Andrey Listopadov

Advent of Code: Day 1

@aoc2021 @programming clojure ~4 minutes read

Welcome to the series of posts on this year’s Advent of Code event! This year, to keep myself motivated, I decided to write a small post each day, in which I’ll describe the way I’ve approached this day’s AOC puzzle. As I’ve mentioned I’ll be solving puzzles in Clojure, (usually) formatting the code as can be seen in the REPL. So if you see a code block that starts with day1>, it means that we’re inside the REPL, and in a day1 namespace. And, without further ado, let’s begin!

Sonar Sweep

The first task is about calculating the rate at which the depth is increasing. Should be pretty simple!

For the given example input:

199
200
208
210
200
207
240
269
260
263

We need to count the number of times a depth measurement increases from the previous measurement. This means, that we need to check if 200 is greater than 199, then that 208 is greater than 200, and so on. Sounds like a job for reduce! Let’s write such algorithm, and only partially supply the input:

user> (ns day1)
nil
day1> (reduce (fn [res [current next]]
                (+ res (if (> next current) 1 0)))
              0
              [[199 200] [200 208]])
2

This correctly returns 2, now let’s feed it the whole input! But we need to regroup the input first, so there will be a group of two for each number. Luckily we have a function just for that, called partition:

day1> (partition 2 1 [199 200 208 210 200 207 240 269 260 263])
((199 200)
 (200 208)
 (208 210)
 (210 200)
 (200 207)
 (207 240)
 (240 269)
 (269 260)
 (260 263))

Sweet! Let’s put our reduce into a function that does this transformation, and plug this input into it!

day1> (defn part-1 [input]
        (reduce (fn [res [current next]]
                  (+ res (if (> next current) 1 0)))
                0
                (partition 2 1 input)))
#'day1/part-1
day1> (part-1 [199 200 208 210 200 207 240 269 260 263])
7

And it returns the correct result for the test input! Now we can try with a real one.

I’ll not be sharing the whole input in the blog, but you can always see it in my GitHub repo for AoC.

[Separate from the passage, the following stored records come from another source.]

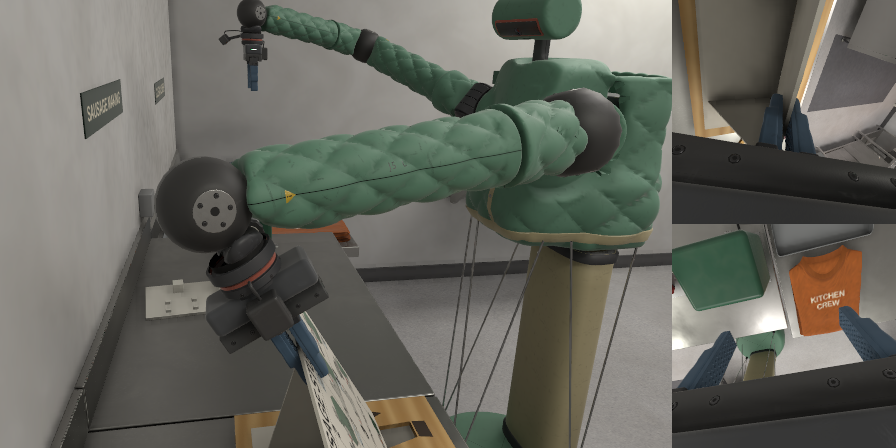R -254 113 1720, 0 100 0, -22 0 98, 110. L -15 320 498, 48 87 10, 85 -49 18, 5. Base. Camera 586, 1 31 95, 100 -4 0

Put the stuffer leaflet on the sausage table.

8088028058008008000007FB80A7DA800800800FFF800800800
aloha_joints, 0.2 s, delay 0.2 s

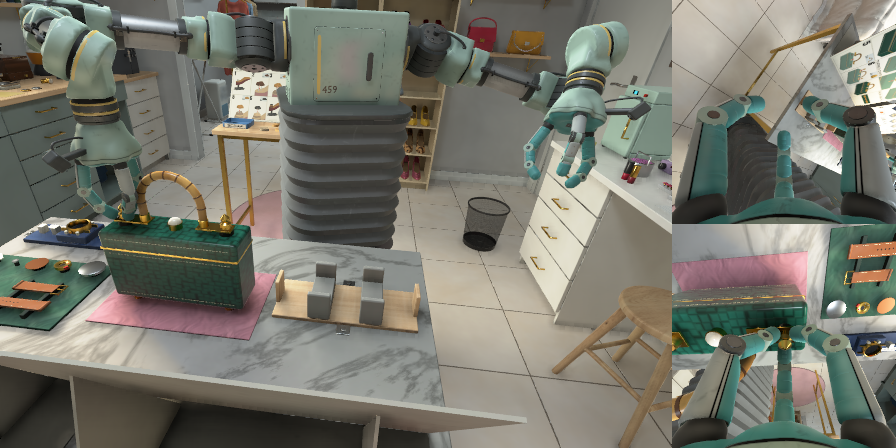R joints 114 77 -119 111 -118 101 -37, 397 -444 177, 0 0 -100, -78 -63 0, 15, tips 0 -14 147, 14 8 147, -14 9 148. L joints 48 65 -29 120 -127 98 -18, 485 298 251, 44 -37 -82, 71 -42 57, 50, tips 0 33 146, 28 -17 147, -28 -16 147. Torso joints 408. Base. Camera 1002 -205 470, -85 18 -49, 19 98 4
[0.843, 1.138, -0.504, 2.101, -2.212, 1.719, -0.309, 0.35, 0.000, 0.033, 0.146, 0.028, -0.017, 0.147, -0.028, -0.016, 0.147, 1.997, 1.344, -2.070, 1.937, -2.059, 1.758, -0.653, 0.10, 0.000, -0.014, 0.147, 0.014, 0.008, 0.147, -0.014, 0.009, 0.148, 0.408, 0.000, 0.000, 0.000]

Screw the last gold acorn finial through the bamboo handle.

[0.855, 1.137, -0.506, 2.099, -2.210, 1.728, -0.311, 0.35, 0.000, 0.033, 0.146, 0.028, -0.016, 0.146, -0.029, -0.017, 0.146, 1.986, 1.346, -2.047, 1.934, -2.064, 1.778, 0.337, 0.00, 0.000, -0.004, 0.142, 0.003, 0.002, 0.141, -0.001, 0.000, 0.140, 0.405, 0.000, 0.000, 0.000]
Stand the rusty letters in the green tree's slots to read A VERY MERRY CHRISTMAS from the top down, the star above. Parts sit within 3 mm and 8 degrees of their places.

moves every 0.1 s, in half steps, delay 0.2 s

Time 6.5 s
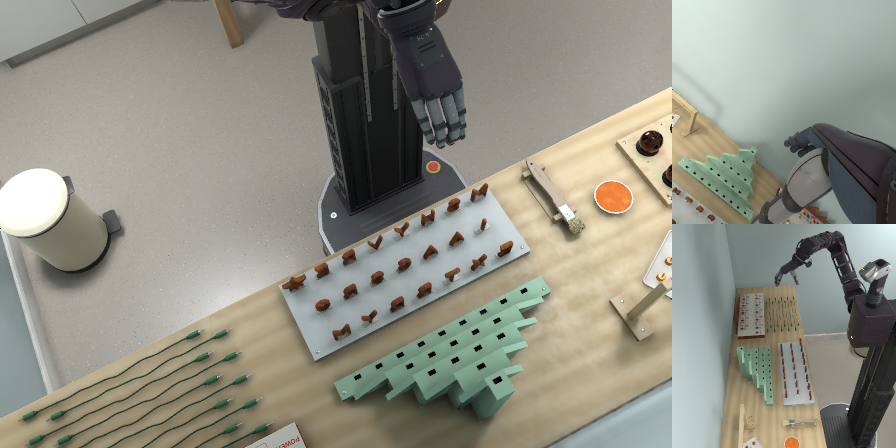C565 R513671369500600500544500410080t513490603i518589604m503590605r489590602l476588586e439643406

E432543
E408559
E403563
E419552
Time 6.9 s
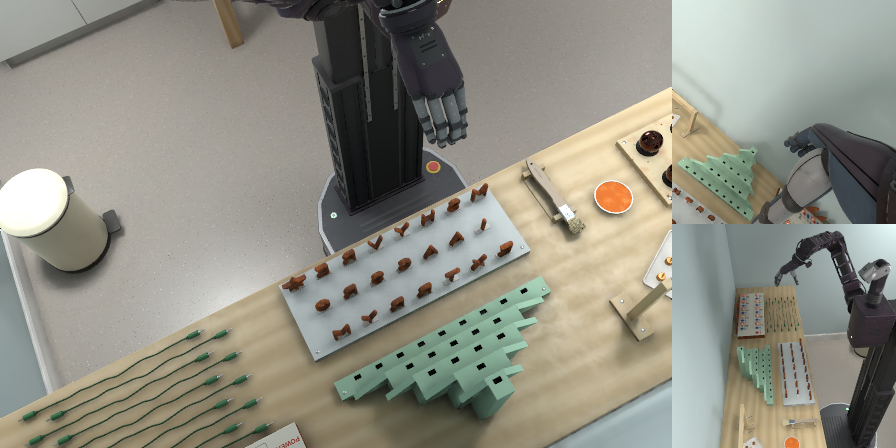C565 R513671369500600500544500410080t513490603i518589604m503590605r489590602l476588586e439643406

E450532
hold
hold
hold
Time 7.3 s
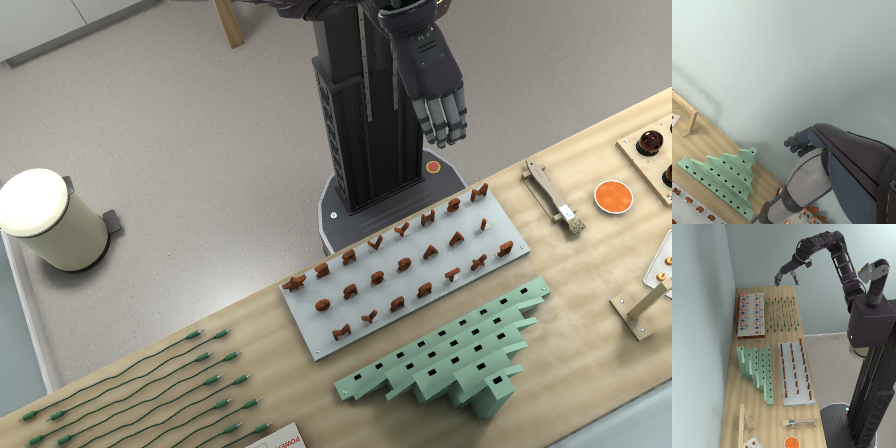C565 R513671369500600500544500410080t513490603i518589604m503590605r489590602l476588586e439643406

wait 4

First, we need a function, that will read and parse the input file:

day1> (require '[clojure.string :as str])
nil
day1> (defn- read-input []
        (->> "inputs/day1"
             slurp
             str/split-lines
             (map #(Integer/parseInt %))))

I’m putting all input files into the inputs directory, named after the respecting day of the event. In this case, it’s inputs/day1. We slurp this file, and split-lines so there is a sequence of strings, each representing a line of the file. Then we map over it with an anonymous function, that uses Integer/parseInt a Java method that parses the string as an integer. This may throw a NumberFormatException of course, but I trust that the author of the event provides a valid input.

Now, let’s plug this input into our part-1 function:

day1> (part-1 (read-input))
1215

And we surely get the right answer!

I’ve also realized that instead of reduce we can use filter and just count the amount of remaining numbers, like this:

day1> (defn part-1 [input]
        (->> input
             (partition 2 1)
             (filter (partial apply <))
             count))
#'day1/part-1
day1> (part-1 (read-input))
1215

It yields the same result but is much more concise. I’ll keep this solution.

Time for part two.

Part two

Part two changes how the calculations are done a bit. Now we need to do a sliding sum of groups of three. This means, that for the test input, we need to check if the sum of the first three numbers, in our case these are 199, 200, 208, is smaller than the sum of three numbers, starting from the second number: 200, 208, 210. This grouping is again can be achieved by partitioning:

day1> (partition 3 1 [199 200 208 210 200 207 240 269 260 263])
((199 200 208)
 (200 208 210)
 (208 210 200)
 (210 200 207)
 (200 207 240)
 (207 240 269)
 (240 269 260)
 (269 260 263))

Now we just need to sum these subsequences with a map:

day1> (->> [199 200 208 210 200 207 240 269 260 263]
           (partition 3 1)
           (map (partial apply +)))
(607 618 618 617 647 716 769 792)

And we can apply our part-1 function on the new input:

day1> (->> [199 200 208 210 200 207 240 269 260 263]
           (partition 3 1)
           (map (partial apply +))
           (part-1))
5

Again, we get a correct answer for the test input, so let’s put this into a function, and pass it a real one:

day1> (defn part-2 [input]
        (->> input
             (partition 3 1)
             (map (partial apply +))
             part-1))
#'day1/part-2
day1> (part-2 (read-input))
1150

And we get a correct answer!

Day 1 thoughts

This wasn’t hard, but no need to relax yet. More complex tasks are surely on the way!

I hope you’ve liked this short post of me describing the thought process for solving this day’s task. I’ll (hopefully) be publishing such posts each day, up to the event’s end. We’ll see how far I’ll manage to get!